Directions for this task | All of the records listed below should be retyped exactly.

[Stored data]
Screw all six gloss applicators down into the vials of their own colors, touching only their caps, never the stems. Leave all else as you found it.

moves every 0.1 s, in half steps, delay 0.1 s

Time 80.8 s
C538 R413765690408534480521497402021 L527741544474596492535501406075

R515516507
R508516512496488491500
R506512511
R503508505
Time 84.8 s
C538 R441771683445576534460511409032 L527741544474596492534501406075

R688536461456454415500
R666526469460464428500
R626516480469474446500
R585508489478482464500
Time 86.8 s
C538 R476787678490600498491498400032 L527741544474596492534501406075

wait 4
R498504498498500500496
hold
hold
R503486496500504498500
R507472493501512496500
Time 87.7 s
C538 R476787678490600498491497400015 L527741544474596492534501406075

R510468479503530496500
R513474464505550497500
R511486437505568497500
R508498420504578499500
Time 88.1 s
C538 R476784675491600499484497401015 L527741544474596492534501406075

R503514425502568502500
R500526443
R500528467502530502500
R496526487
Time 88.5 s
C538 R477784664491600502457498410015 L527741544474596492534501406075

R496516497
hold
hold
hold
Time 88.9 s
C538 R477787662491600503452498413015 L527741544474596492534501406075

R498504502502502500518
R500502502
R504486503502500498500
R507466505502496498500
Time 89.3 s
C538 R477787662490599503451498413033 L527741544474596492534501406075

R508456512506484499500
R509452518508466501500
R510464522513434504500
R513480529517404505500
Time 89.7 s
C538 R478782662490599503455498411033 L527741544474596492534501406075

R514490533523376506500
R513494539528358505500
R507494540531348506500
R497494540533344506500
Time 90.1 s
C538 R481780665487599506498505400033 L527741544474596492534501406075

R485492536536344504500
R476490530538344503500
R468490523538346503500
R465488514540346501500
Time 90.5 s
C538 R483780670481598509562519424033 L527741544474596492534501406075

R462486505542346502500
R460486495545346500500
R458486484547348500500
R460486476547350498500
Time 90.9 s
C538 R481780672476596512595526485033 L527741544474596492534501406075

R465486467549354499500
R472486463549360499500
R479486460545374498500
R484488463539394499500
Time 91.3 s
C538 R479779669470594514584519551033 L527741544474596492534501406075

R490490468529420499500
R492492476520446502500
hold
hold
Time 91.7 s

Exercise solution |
Screw all six gloss applicators down into the vials of their own colors, touching only their caps, never the stems. Leave all else as you found it.

moves every 0.1 s, in half steps, delay 0.1 s

Time 80.8 s
C538 R413765690408534480521497402021 L527741544474596492535501406075

R515516507
R508516512496488491500
R506512511
R503508505
Time 84.8 s
C538 R441771683445576534460511409032 L527741544474596492534501406075

R688536461456454415500
R666526469460464428500
R626516480469474446500
R585508489478482464500
Time 86.8 s
C538 R476787678490600498491498400032 L527741544474596492534501406075

wait 4
R498504498498500500496
hold
hold
R503486496500504498500
R507472493501512496500
Time 87.7 s
C538 R476787678490600498491497400015 L527741544474596492534501406075

R510468479503530496500
R513474464505550497500
R511486437505568497500
R508498420504578499500
Time 88.1 s
C538 R476784675491600499484497401015 L527741544474596492534501406075

R503514425502568502500
R500526443
R500528467502530502500
R496526487
Time 88.5 s
C538 R477784664491600502457498410015 L527741544474596492534501406075

R496516497
hold
hold
hold
Time 88.9 s
C538 R477787662491600503452498413015 L527741544474596492534501406075

R498504502502502500518
R500502502
R504486503502500498500
R507466505502496498500
Time 89.3 s
C538 R477787662490599503451498413033 L527741544474596492534501406075

R508456512506484499500
R509452518508466501500
R510464522513434504500
R513480529517404505500
Time 89.7 s
C538 R478782662490599503455498411033 L527741544474596492534501406075

R514490533523376506500
R513494539528358505500
R507494540531348506500
R497494540533344506500
Time 90.1 s
C538 R481780665487599506498505400033 L527741544474596492534501406075

R485492536536344504500
R476490530538344503500
R468490523538346503500
R465488514540346501500
Time 90.5 s
C538 R483780670481598509562519424033 L527741544474596492534501406075

R462486505542346502500
R460486495545346500500
R458486484547348500500
R460486476547350498500
Time 90.9 s
C538 R481780672476596512595526485033 L527741544474596492534501406075

R465486467549354499500
R472486463549360499500
R479486460545374498500
R484488463539394499500
Time 91.3 s
C538 R479779669470594514584519551033 L527741544474596492534501406075

R490490468529420499500
R492492476520446502500
hold
hold
Time 91.7 s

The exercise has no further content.